Hotel staff shortages improving, especially in Algarve

  • Lusa
  • 27 February 2023

"Right now, we already feel that there is more manpower on the market. We don't know if it will be enough. We believe it won't be yet," said Fernando Garrido, from ADHP.

The Association of Hotel Managers of Portugal (ADHP) believes that the results of measures to address the lack of labour in the sector will be visible in the summer, especially in the Algarve, although it suspects there will still be a shortage of workers.

In an interview with Lusa, Fernando Garrido was optimistic, although with reservations, about the success of the policies adopted, particularly the increase in salaries and agreements with other countries to import labour, to solve the lack of workers in the sector, a critical situation in 2022.

“We’ll get the result exactly this peak season, more so in the Algarve, which was one of the regions that suffered most from the lack of [human] resources. There were hotels that did not reopen [post-pandemic] due to lack of staff”, a reality that, according to Fernando Garrido, “was felt across” the entire country.

The president of ADHP was speaking in an interview with Lusa ahead of the organisation’s 19th congress, scheduled for 30 and 31 March in Albufeira, during which labour and salary problems in the sector will be topics for debate.

As a result of the aforementioned measures, as well as a change in the policy of retaining workers in the low season to guarantee labour for the high season at the beginning of the year, the president of ADHP assures that it can already be felt that there are more workers in the sector.

“There is a paradigm that has changed. When the activities had a decrease in demand we dismissed some people. This year we started to retain more people, that is, we made an effort during the low season, in order to keep people so that afterwards we wouldn’t have the difficulty of rehiring and training”, he said.

“Right now, we already feel that there is more manpower on the market. We don’t know if it will be enough. We believe it won’t be yet,” he added.

He explained that in the case of contracts through agreements with immigrants, this workforce will “help substantially”, namely in the first phase to cover areas of less contact with the client, given the lack of training with which they arrive in the country.

Despite applauding the measures taken, Fernando Garrido says that they will not be enough if the conditions for the sustainability of personal and professional life are not provided.

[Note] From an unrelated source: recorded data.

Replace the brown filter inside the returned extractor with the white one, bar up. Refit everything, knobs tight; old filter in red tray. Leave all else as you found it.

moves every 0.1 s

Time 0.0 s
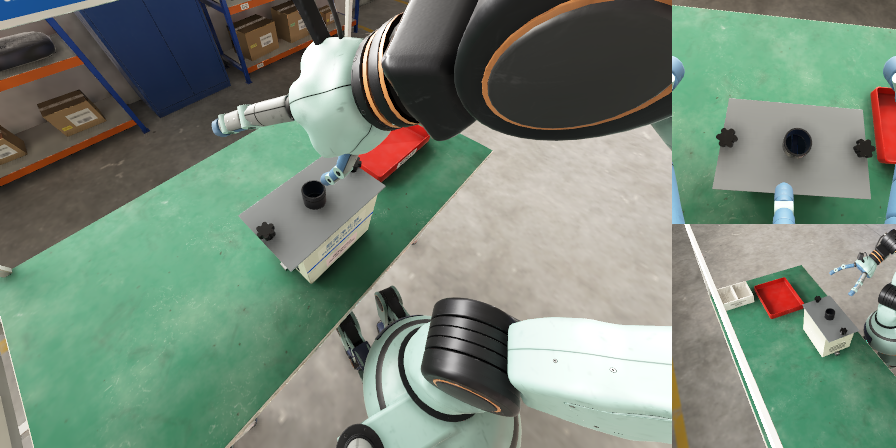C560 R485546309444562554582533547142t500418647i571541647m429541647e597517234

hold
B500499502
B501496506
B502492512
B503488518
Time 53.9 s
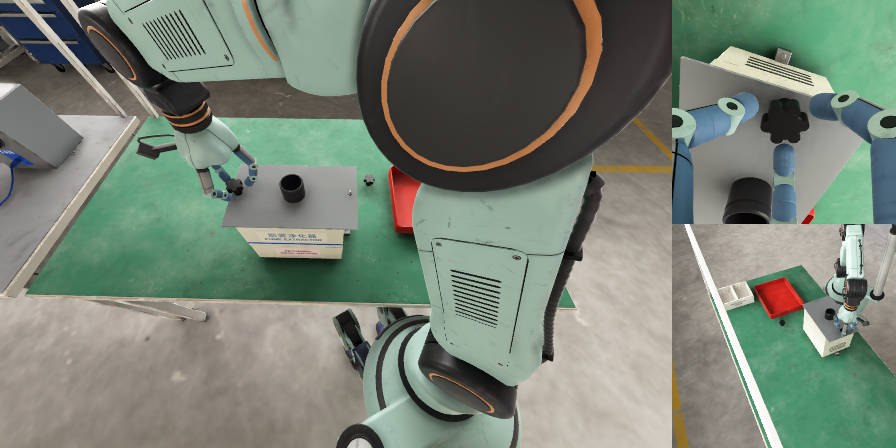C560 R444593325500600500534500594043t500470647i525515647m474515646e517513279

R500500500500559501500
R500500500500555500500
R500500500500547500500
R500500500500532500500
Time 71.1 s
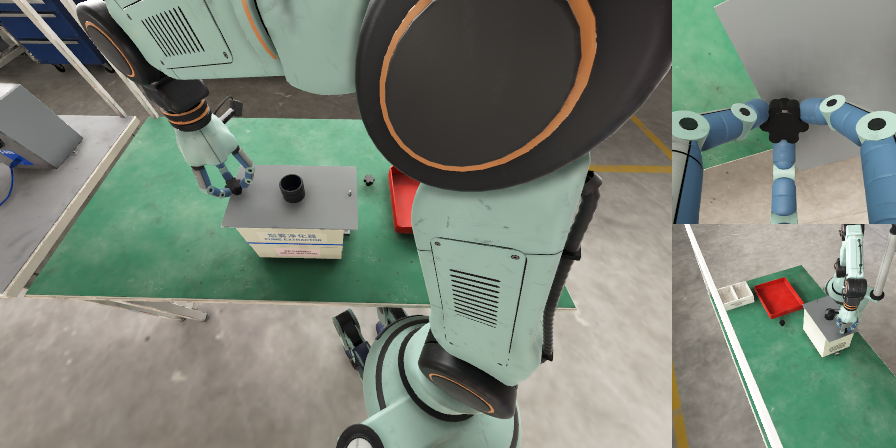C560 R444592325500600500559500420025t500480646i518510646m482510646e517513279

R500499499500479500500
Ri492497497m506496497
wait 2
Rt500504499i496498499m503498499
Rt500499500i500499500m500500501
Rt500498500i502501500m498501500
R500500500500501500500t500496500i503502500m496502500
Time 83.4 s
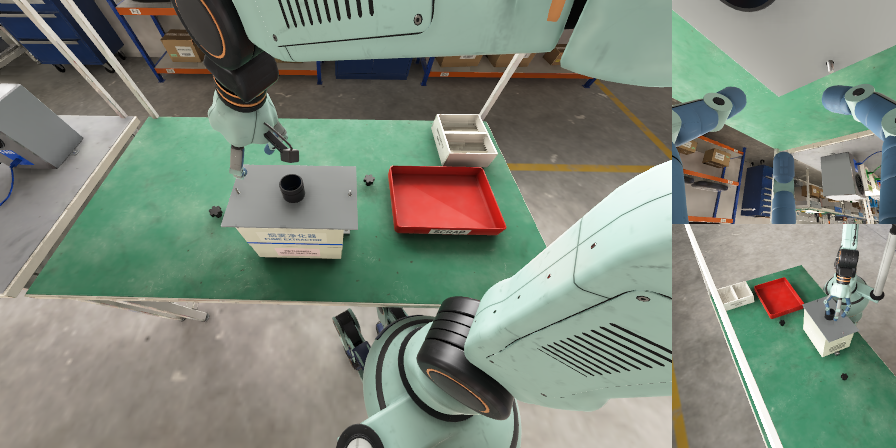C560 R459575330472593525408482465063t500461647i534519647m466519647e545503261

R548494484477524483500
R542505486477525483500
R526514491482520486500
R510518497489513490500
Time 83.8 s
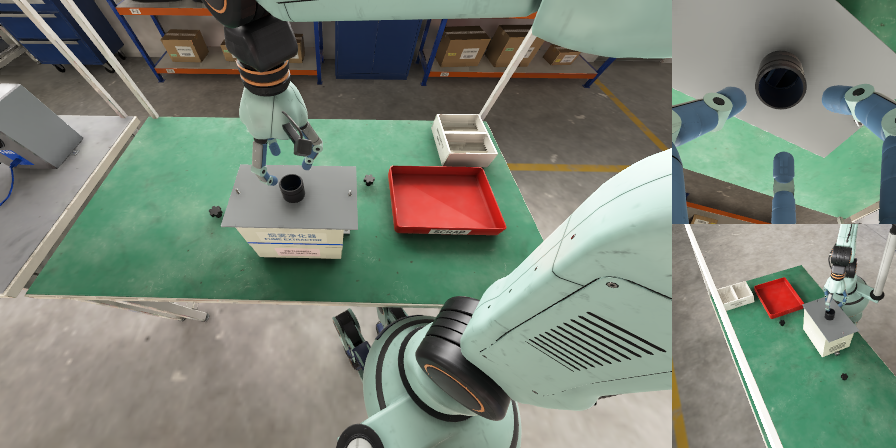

“We have a labour shortage, and we also have little attraction for employees. We have a business area that works 365 days a year, 24 hours a day, and it is inevitable that all employees have to work Saturdays, Sundays, holidays, holy days and the like. We have to do the balance. It is inevitable that we do it because only by giving this balance to the employees will we be able to attract them”, he said.

Faced with the fact that the bosses themselves claim that the quality of service in the hotel industry fell in 2022 as a result of these constraints, Fernando Garrido acknowledged this reality, also pointing out that there was a “substantial increase in the purchase price for the customer”.

“The whole way of welcoming employees has changed in the hotel industry. Before we received employees, we knew they had basic training, and we dealt with the welcoming training. Since last year, we started receiving employees without any kind of training, from the area or outside the area, and we started having to train them for that, to welcome,” he said.

“But on top of that, we came across situations of lack of knowing how to be. This is very critical in the area we are in because knowing how to be is the basis,” he lamented.

Permanent training were the key words in 2022, as “turnover [of workers] was very high”.

Given the sector’s high demand for workers, the head revealed that “enticement was such that an employee would be here today and gone tomorrow”.